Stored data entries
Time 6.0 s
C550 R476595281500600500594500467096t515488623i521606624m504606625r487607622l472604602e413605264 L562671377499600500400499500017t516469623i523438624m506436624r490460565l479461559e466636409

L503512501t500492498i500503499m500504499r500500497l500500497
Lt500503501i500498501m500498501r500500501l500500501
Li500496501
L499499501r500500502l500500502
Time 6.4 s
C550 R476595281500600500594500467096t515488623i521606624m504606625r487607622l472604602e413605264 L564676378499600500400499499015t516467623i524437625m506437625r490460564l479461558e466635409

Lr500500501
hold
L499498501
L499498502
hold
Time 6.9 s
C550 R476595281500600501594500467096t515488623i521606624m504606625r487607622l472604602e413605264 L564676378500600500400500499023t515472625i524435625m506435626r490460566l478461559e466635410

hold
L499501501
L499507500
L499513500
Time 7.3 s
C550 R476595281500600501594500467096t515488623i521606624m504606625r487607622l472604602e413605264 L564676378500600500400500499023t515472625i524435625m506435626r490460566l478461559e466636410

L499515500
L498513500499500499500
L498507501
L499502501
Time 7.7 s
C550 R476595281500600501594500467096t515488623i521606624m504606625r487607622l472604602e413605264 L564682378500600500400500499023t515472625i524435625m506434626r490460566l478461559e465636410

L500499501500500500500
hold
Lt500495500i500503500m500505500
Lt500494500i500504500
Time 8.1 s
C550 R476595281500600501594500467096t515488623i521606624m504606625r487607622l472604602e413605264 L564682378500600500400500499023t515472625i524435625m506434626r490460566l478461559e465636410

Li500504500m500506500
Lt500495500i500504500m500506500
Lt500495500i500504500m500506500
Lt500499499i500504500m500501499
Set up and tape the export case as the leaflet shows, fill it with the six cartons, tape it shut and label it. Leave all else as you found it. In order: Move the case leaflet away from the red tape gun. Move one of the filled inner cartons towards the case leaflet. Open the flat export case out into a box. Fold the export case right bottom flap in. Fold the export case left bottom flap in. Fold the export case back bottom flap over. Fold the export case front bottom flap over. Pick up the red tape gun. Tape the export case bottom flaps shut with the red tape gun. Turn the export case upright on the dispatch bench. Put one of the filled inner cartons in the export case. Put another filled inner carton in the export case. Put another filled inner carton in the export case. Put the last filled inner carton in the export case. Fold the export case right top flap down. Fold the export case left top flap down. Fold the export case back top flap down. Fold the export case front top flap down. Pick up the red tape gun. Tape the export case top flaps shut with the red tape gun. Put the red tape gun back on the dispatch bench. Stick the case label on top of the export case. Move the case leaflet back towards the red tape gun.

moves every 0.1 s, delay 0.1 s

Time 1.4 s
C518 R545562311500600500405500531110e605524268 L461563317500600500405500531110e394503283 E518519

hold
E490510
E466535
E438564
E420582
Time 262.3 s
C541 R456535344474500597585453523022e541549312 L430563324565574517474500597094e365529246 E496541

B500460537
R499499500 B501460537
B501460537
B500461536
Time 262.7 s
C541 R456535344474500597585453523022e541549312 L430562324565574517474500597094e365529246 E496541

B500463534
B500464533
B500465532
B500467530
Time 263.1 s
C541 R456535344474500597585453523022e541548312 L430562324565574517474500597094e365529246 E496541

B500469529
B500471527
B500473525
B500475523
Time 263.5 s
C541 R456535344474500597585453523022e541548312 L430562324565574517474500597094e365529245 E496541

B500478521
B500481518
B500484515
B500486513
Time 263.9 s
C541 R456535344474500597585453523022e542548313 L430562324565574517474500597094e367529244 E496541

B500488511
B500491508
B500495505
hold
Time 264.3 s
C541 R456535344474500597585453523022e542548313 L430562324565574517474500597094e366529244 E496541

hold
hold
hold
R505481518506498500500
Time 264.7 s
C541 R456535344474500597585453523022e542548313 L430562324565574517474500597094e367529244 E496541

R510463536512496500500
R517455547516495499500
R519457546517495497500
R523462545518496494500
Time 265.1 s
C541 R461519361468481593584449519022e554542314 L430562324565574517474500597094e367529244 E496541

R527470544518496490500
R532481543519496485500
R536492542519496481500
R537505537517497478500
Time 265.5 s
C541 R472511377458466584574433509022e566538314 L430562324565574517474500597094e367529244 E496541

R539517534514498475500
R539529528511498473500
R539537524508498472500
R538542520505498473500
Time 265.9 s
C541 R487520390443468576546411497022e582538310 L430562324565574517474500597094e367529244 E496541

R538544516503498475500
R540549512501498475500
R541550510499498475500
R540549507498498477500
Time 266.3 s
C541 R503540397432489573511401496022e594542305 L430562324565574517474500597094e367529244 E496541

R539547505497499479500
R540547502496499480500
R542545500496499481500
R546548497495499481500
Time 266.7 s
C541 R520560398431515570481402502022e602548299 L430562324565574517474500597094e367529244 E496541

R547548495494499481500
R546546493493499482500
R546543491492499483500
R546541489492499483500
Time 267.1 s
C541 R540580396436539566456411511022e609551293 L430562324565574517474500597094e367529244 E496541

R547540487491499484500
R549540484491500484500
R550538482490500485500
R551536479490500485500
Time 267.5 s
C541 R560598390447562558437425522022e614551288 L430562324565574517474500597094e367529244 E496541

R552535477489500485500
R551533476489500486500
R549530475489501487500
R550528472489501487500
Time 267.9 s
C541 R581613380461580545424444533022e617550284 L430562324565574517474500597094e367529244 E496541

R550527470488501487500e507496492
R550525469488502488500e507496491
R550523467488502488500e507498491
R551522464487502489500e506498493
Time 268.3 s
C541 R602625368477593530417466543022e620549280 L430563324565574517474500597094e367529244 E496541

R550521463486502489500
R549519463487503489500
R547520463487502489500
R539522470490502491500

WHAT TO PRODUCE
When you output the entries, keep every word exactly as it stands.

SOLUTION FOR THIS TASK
Time 6.0 s
C550 R476595281500600500594500467096t515488623i521606624m504606625r487607622l472604602e413605264 L562671377499600500400499500017t516469623i523438624m506436624r490460565l479461559e466636409

L503512501t500492498i500503499m500504499r500500497l500500497
Lt500503501i500498501m500498501r500500501l500500501
Li500496501
L499499501r500500502l500500502
Time 6.4 s
C550 R476595281500600500594500467096t515488623i521606624m504606625r487607622l472604602e413605264 L564676378499600500400499499015t516467623i524437625m506437625r490460564l479461558e466635409

Lr500500501
hold
L499498501
L499498502
hold
Time 6.9 s
C550 R476595281500600501594500467096t515488623i521606624m504606625r487607622l472604602e413605264 L564676378500600500400500499023t515472625i524435625m506435626r490460566l478461559e466635410

hold
L499501501
L499507500
L499513500
Time 7.3 s
C550 R476595281500600501594500467096t515488623i521606624m504606625r487607622l472604602e413605264 L564676378500600500400500499023t515472625i524435625m506435626r490460566l478461559e466636410

L499515500
L498513500499500499500
L498507501
L499502501
Time 7.7 s
C550 R476595281500600501594500467096t515488623i521606624m504606625r487607622l472604602e413605264 L564682378500600500400500499023t515472625i524435625m506434626r490460566l478461559e465636410

L500499501500500500500
hold
Lt500495500i500503500m500505500
Lt500494500i500504500
Time 8.1 s
C550 R476595281500600501594500467096t515488623i521606624m504606625r487607622l472604602e413605264 L564682378500600500400500499023t515472625i524435625m506434626r490460566l478461559e465636410

Li500504500m500506500
Lt500495500i500504500m500506500
Lt500495500i500504500m500506500
Lt500499499i500504500m500501499
Set up and tape the export case as the leaflet shows, fill it with the six cartons, tape it shut and label it. Leave all else as you found it. In order: Move the case leaflet away from the red tape gun. Move one of the filled inner cartons towards the case leaflet. Open the flat export case out into a box. Fold the export case right bottom flap in. Fold the export case left bottom flap in. Fold the export case back bottom flap over. Fold the export case front bottom flap over. Pick up the red tape gun. Tape the export case bottom flaps shut with the red tape gun. Turn the export case upright on the dispatch bench. Put one of the filled inner cartons in the export case. Put another filled inner carton in the export case. Put another filled inner carton in the export case. Put the last filled inner carton in the export case. Fold the export case right top flap down. Fold the export case left top flap down. Fold the export case back top flap down. Fold the export case front top flap down. Pick up the red tape gun. Tape the export case top flaps shut with the red tape gun. Put the red tape gun back on the dispatch bench. Stick the case label on top of the export case. Move the case leaflet back towards the red tape gun.

moves every 0.1 s, delay 0.1 s

Time 1.4 s
C518 R545562311500600500405500531110e605524268 L461563317500600500405500531110e394503283 E518519

hold
E490510
E466535
E438564
E420582
Time 262.3 s
C541 R456535344474500597585453523022e541549312 L430563324565574517474500597094e365529246 E496541

B500460537
R499499500 B501460537
B501460537
B500461536
Time 262.7 s
C541 R456535344474500597585453523022e541549312 L430562324565574517474500597094e365529246 E496541

B500463534
B500464533
B500465532
B500467530
Time 263.1 s
C541 R456535344474500597585453523022e541548312 L430562324565574517474500597094e365529246 E496541

B500469529
B500471527
B500473525
B500475523
Time 263.5 s
C541 R456535344474500597585453523022e541548312 L430562324565574517474500597094e365529245 E496541

B500478521
B500481518
B500484515
B500486513
Time 263.9 s
C541 R456535344474500597585453523022e542548313 L430562324565574517474500597094e367529244 E496541

B500488511
B500491508
B500495505
hold
Time 264.3 s
C541 R456535344474500597585453523022e542548313 L430562324565574517474500597094e366529244 E496541

hold
hold
hold
R505481518506498500500
Time 264.7 s
C541 R456535344474500597585453523022e542548313 L430562324565574517474500597094e367529244 E496541

R510463536512496500500
R517455547516495499500
R519457546517495497500
R523462545518496494500
Time 265.1 s
C541 R461519361468481593584449519022e554542314 L430562324565574517474500597094e367529244 E496541

R527470544518496490500
R532481543519496485500
R536492542519496481500
R537505537517497478500
Time 265.5 s
C541 R472511377458466584574433509022e566538314 L430562324565574517474500597094e367529244 E496541

R539517534514498475500
R539529528511498473500
R539537524508498472500
R538542520505498473500
Time 265.9 s
C541 R487520390443468576546411497022e582538310 L430562324565574517474500597094e367529244 E496541

R538544516503498475500
R540549512501498475500
R541550510499498475500
R540549507498498477500
Time 266.3 s
C541 R503540397432489573511401496022e594542305 L430562324565574517474500597094e367529244 E496541

R539547505497499479500
R540547502496499480500
R542545500496499481500
R546548497495499481500
Time 266.7 s
C541 R520560398431515570481402502022e602548299 L430562324565574517474500597094e367529244 E496541

R547548495494499481500
R546546493493499482500
R546543491492499483500
R546541489492499483500
Time 267.1 s
C541 R540580396436539566456411511022e609551293 L430562324565574517474500597094e367529244 E496541

R547540487491499484500
R549540484491500484500
R550538482490500485500
R551536479490500485500
Time 267.5 s
C541 R560598390447562558437425522022e614551288 L430562324565574517474500597094e367529244 E496541

R552535477489500485500
R551533476489500486500
R549530475489501487500
R550528472489501487500
Time 267.9 s
C541 R581613380461580545424444533022e617550284 L430562324565574517474500597094e367529244 E496541

R550527470488501487500e507496492
R550525469488502488500e507496491
R550523467488502488500e507498491
R551522464487502489500e506498493
Time 268.3 s
C541 R602625368477593530417466543022e620549280 L430563324565574517474500597094e367529244 E496541

R550521463486502489500
R549519463487503489500
R547520463487502489500
R539522470490502491500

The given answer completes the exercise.